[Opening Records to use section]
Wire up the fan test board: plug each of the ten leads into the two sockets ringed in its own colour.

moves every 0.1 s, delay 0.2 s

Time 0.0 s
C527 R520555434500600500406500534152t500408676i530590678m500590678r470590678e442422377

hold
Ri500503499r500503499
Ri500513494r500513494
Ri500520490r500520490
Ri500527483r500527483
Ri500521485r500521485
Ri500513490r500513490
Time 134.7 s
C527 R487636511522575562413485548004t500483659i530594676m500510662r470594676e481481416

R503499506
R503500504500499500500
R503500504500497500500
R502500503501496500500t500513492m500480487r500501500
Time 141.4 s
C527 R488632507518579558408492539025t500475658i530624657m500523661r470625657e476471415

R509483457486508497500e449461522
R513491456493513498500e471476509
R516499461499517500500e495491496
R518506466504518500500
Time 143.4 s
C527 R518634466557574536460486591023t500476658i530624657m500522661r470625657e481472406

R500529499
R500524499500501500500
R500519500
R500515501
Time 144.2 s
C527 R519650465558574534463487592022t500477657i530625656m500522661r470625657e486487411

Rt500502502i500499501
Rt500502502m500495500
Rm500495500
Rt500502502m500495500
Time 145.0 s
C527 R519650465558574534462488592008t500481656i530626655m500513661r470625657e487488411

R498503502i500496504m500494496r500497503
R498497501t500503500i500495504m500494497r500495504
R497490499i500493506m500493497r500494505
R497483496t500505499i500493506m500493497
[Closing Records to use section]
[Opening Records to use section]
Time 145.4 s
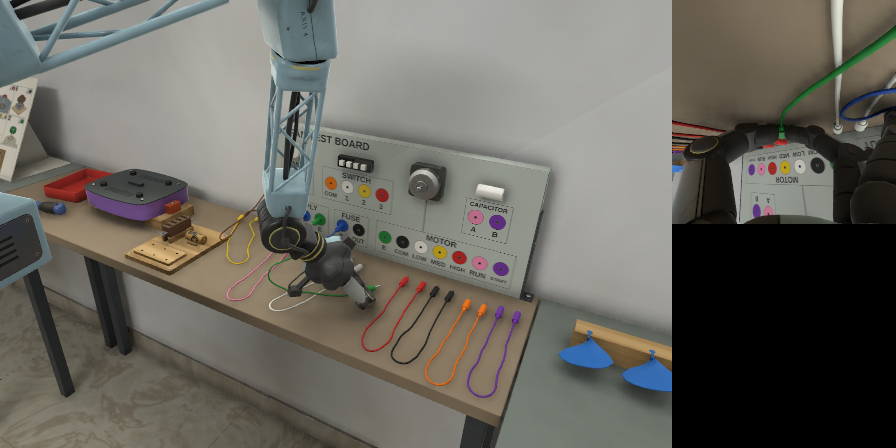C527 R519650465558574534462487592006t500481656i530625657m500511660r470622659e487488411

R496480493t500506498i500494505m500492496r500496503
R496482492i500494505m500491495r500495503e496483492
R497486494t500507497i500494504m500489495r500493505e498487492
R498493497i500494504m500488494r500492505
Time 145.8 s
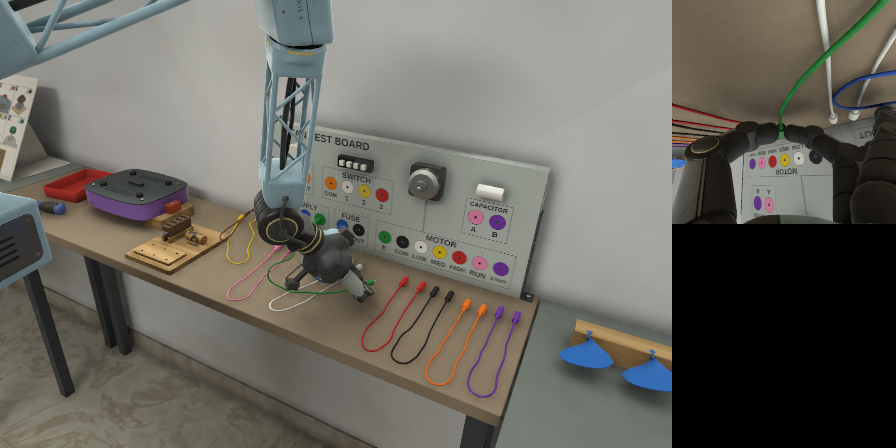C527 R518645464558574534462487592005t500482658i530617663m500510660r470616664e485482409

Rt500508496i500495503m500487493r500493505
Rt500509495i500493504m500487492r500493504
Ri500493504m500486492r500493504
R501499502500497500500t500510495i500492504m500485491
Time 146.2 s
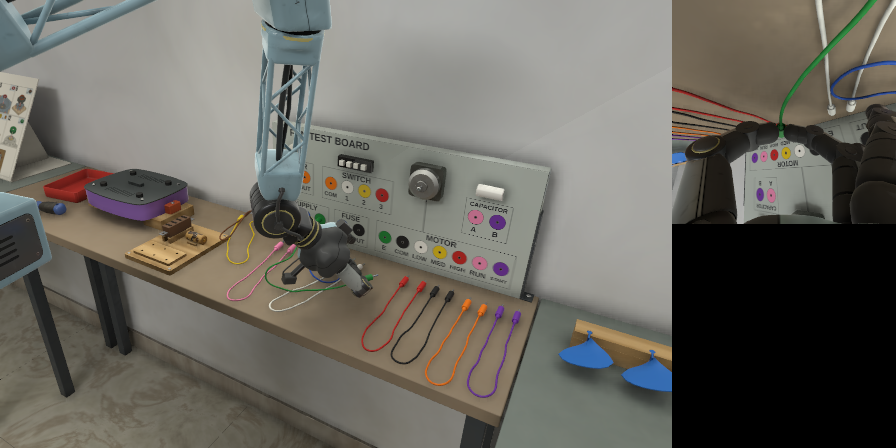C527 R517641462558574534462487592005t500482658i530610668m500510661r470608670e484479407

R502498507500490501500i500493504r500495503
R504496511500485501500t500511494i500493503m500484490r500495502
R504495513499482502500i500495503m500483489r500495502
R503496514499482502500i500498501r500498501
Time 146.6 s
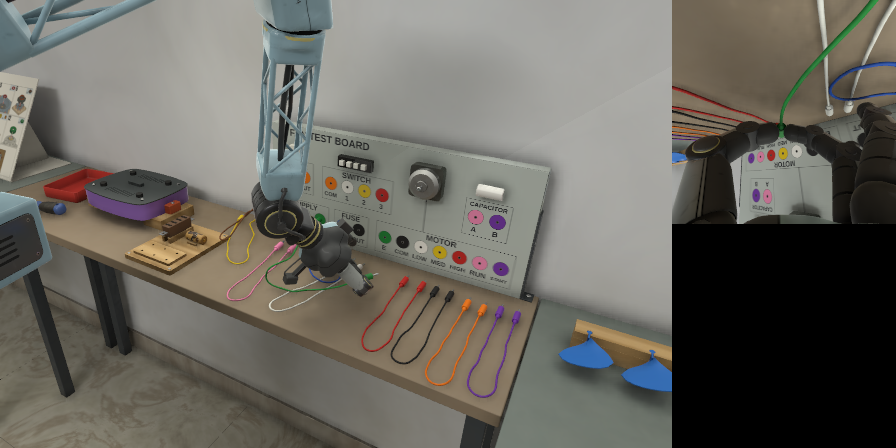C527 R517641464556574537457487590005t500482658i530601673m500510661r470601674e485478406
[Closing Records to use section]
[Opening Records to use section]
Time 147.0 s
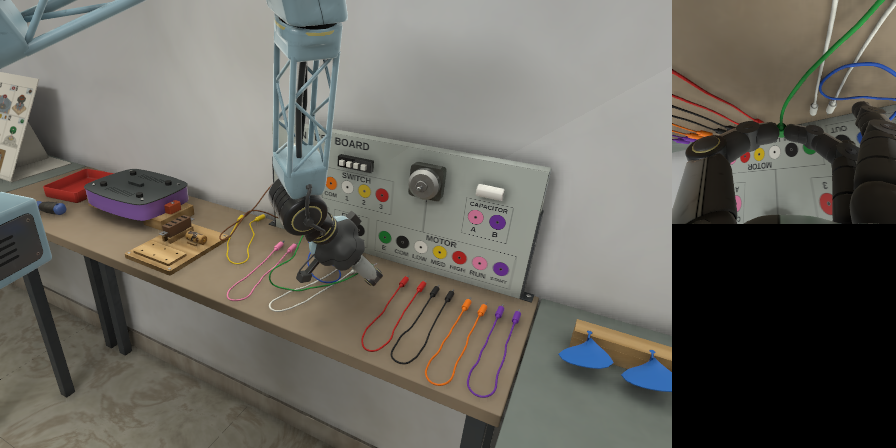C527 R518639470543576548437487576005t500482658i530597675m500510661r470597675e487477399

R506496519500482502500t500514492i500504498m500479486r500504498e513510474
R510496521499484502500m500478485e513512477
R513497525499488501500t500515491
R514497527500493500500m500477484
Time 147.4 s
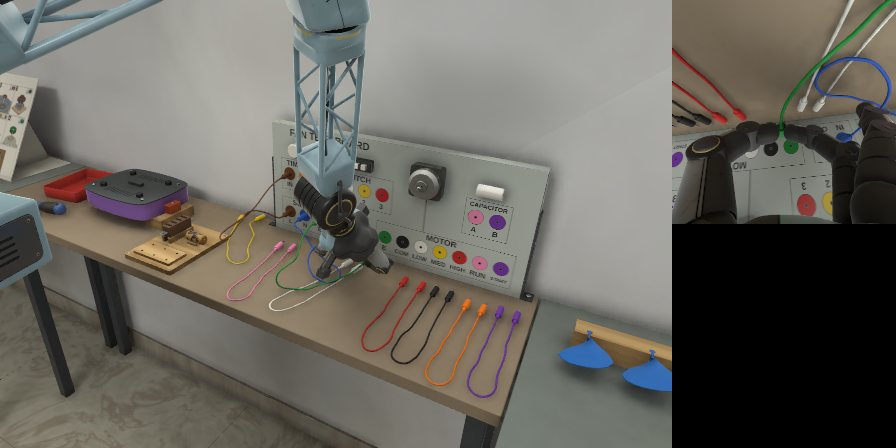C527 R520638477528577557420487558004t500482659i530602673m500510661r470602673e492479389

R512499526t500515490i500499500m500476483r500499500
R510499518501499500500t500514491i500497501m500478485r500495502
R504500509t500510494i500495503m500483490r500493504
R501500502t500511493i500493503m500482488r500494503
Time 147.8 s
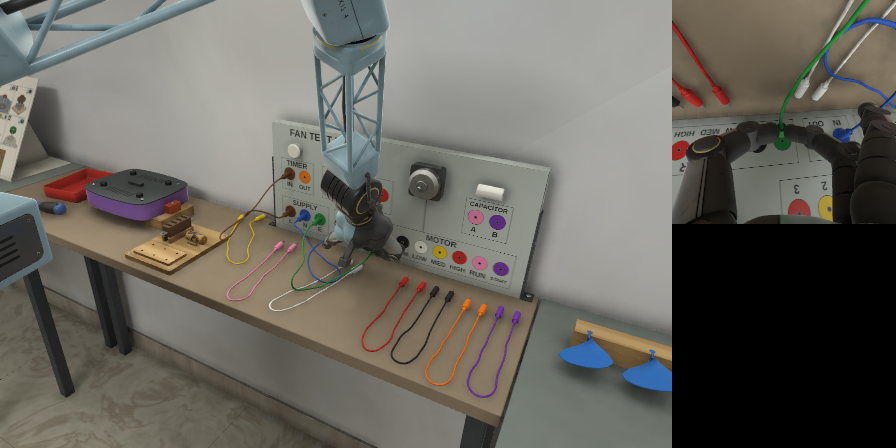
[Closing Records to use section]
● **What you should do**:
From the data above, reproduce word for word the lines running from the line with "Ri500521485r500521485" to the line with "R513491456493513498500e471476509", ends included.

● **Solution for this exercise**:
Ri500521485r500521485
Ri500513490r500513490
Time 134.7 s
C527 R487636511522575562413485548004t500483659i530594676m500510662r470594676e481481416

R503499506
R503500504500499500500
R503500504500497500500
R502500503501496500500t500513492m500480487r500501500
Time 141.4 s
C527 R488632507518579558408492539025t500475658i530624657m500523661r470625657e476471415

R509483457486508497500e449461522
R513491456493513498500e471476509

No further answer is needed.